Primer Misterio de la Prosperidad

El Trigo y la cizaña

• Mt.13:24-30

Les refirió otra parábola, diciendo: El reino de los cielos es semejante a un hombre que sembró buena semilla en su campo; pero mientras dormían los hombres, vino su enemigo y sembró cizaña en el trigo, y se fue.  Y cuando salió la hierba y dio fruto, entonces apareció también la cizaña.  Vinieron entonces los siervos del padre de familia y le dijeron: Señor, ¿no sembraste buena semilla en tu campo? ¿De dónde, pues, tiene cizaña? El les dijo: Un enemigo ha hecho esto.  Y los siervos le dijeron: ¿Quieres, pues, que vayamos y la arranquemos?  El les dijo: No, no sea que al arrancar la cizaña, arranquéis también con ella el trigo.  Dejad crecer juntamente lo uno y lo otro hasta la siega; y al tiempo de la siega yo diré a los segadores: Recoged primero la cizaña y atadla en manojos para quemarla; pero recoged el trigo en mi granero.

 

Segundo Misterio de la Prosperidad

El siervo inmisericorde

• Mt. 18:21-35

Entonces se le acerco Pedro y le dijo: Señor, ¿Cuántas veces perdonaré a mi hermano que peque contra mí? ¿Hasta siete? Jesús le dijo: No te digo hasta siete, sino aun hasta setenta veces siete.  Por lo cual el reino de los cielos es semejante a un rey que quiso hacer cuentas con sus siervos.  Y comenzando a hacer cuentas, le fue presentado uno que le debía diez mil talentos. A éste, como no pudo pagar, ordenó su señor venderle, y a su mujer e hijos, y todo lo que tenía, para que se le pagase la deuda.  Entonces aquel siervo, postrado, le suplicaba, diciendo: Señor, ten paciencia conmigo, y yo te lo pagaré todo.  El Señor de aquel siervo, movido a misericordia, le soltó y le perdonó la deuda.  Pero saliendo aquel siervo, halló a uno de sus consiervos, que le debía cien denarios; y asiendo de él, le ahogaba,  diciendo: págame lo que me debes.  Entonces su consiervo, postrándose a sus pies, le rogaba diciendo: Ten paciencia conmigo, y yo te lo pagaré todo.  Más el no quiso, sino fue y le echó en la cárcel, hasta que pagase la deuda.  Viendo sus consiervos lo que pasaba, se entristecieron mucho, y fueron y refirieron a su señor todo lo que había pasado.  Entonces, llamándole su señor, le dijo: Siervo malvado, toda aquella deuda te perdoné, porque me rogaste.  ¿No debías tú también tener misericordia de tu consiervo, como yo tuve misericordia de ti?  Entonces su señor, enojado, le entregó a los verdugos, hasta que pagase todo lo que le debía.  Así también mi Padre celestial hará con vosotros si no perdonáis de todo corazón cada uno a su hermano sus ofensas.
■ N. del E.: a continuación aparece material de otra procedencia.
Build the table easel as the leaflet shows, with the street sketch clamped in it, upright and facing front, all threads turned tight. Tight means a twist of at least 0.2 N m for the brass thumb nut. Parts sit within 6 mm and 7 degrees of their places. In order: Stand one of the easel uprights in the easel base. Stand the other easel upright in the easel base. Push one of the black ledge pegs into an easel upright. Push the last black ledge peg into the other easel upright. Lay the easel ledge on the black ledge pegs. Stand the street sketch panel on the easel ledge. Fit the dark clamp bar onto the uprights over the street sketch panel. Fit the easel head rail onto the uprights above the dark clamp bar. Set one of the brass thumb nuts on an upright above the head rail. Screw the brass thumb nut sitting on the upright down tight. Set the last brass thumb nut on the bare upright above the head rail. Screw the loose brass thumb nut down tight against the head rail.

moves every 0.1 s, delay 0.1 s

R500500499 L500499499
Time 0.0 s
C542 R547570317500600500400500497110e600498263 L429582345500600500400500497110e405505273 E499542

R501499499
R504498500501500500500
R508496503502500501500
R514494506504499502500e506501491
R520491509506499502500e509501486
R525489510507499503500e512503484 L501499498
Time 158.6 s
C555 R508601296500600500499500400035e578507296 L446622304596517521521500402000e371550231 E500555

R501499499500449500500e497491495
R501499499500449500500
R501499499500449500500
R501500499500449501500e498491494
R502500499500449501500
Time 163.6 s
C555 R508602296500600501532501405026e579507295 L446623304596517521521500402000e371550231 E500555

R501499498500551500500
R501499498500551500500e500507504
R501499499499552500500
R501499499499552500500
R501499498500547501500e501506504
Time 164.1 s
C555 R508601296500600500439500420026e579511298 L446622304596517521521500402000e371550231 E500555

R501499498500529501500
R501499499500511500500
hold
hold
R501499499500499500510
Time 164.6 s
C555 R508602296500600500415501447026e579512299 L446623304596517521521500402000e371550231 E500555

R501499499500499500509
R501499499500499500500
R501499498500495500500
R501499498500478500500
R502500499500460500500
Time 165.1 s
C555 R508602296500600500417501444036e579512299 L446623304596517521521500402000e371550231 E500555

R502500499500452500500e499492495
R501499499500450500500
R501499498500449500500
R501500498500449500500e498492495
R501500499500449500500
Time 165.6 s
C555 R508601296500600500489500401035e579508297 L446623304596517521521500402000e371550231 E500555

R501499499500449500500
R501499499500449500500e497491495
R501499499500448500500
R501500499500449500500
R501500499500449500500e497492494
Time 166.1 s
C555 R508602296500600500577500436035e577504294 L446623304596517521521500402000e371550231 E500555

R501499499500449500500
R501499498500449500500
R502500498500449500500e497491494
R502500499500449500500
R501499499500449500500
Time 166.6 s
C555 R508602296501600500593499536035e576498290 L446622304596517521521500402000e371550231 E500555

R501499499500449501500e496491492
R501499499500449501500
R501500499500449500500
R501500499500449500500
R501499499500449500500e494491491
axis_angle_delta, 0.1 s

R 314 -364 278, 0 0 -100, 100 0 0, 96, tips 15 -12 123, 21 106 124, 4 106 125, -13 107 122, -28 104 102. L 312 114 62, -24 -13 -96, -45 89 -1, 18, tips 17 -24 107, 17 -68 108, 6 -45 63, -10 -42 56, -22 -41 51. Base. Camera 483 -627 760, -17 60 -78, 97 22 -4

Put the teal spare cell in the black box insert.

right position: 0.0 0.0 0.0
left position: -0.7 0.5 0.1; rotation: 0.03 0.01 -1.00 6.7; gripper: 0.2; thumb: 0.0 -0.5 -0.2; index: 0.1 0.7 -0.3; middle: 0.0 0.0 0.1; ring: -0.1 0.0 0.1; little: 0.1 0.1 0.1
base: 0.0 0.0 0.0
Tercer Misterio de la Prosperidad

Los obreros en la viña

• Mt. 20:1-16

En aquel tiempo, dijo Jesús a sus discípulos esta parábola: El Reino de los Cielos se parece a un propietario que al amanecer salió a contratar jornaleros para su viña. Después de ajustarse con ellos en un denario por jornada, los mandó a la viña. Salió otra vez a media mañana, vio a otros que estaban en la plaza sin trabajo y les dijo: Id también vosotros a mi viña y os pagaré lo debido. Ellos fueron. Salió al caer la tarde y encontró a otros, parados, y les dijo: ¿Cómo es que estáis aquí el día entero sin trabajar? Le respondieron: Nadie nos ha contratado. Él les dijo: Id también vosotros a mi viña. Cuando oscureció, el dueño dijo al capataz: Llama a los jornaleros y págales el jornal, empezando por los últimos y acabando por los primeros. Vinieron los del atardecer y recibieron un denario cada uno. Cuando llegaron los primeros, pensaban que recibirían más, pero ellos también recibieron un denario cada uno. Entonces se pusieron a protestar contra el amo: Estos últimos han trabajado sólo una hora y los has tratado igual que a nosotros, que hemos aguantado el peso del día y el bochorno. Él replicó a uno de ellos: Amigo, no te hago ninguna injusticia. ¿No nos ajustamos en un denario? Toma lo tuyo y vete. Quiero darle a este último igual que a ti. ¿Es que no tengo libertad para hacer lo que quiera en mis asuntos? ¿O vas a tener tú envidia porque yo soy bueno? Así, los últimos serán los primeros y los primeros los últimos; porque muchos son llamados, mas pocos escogidos. 

 

Cuarto Misterio de la Prosperidad

Los dos hijos

• Mt. 21:28-32

Pero ¿qué os parece? Un hombre tenía dos hijos, y acercándose al primero, le dijo: Hijo, ve hoy a trabajar en mi viña.  Respondiendo él, dijo: No quiero; pero después, arrepentido, fue.  Y acercándose al otro, le dijo de la misma manera; y respondiendo él, dijo: Sí, señor, voy.  Y no fue.  ¿Cuál de los dos hizo la voluntad de su padre? Dijeron ellos: El primero.  Jesús les dijo: De cierto os digo, que los publicanos y las rameras van delante de vosotros al reino de Dios.  Porque vino a vosotros Juan en camino de justicia, y no le creísteis; pero los publicanos y las rameras le creyeron; y vosotros, viendo esto, no os arrepentisteis después para creerle.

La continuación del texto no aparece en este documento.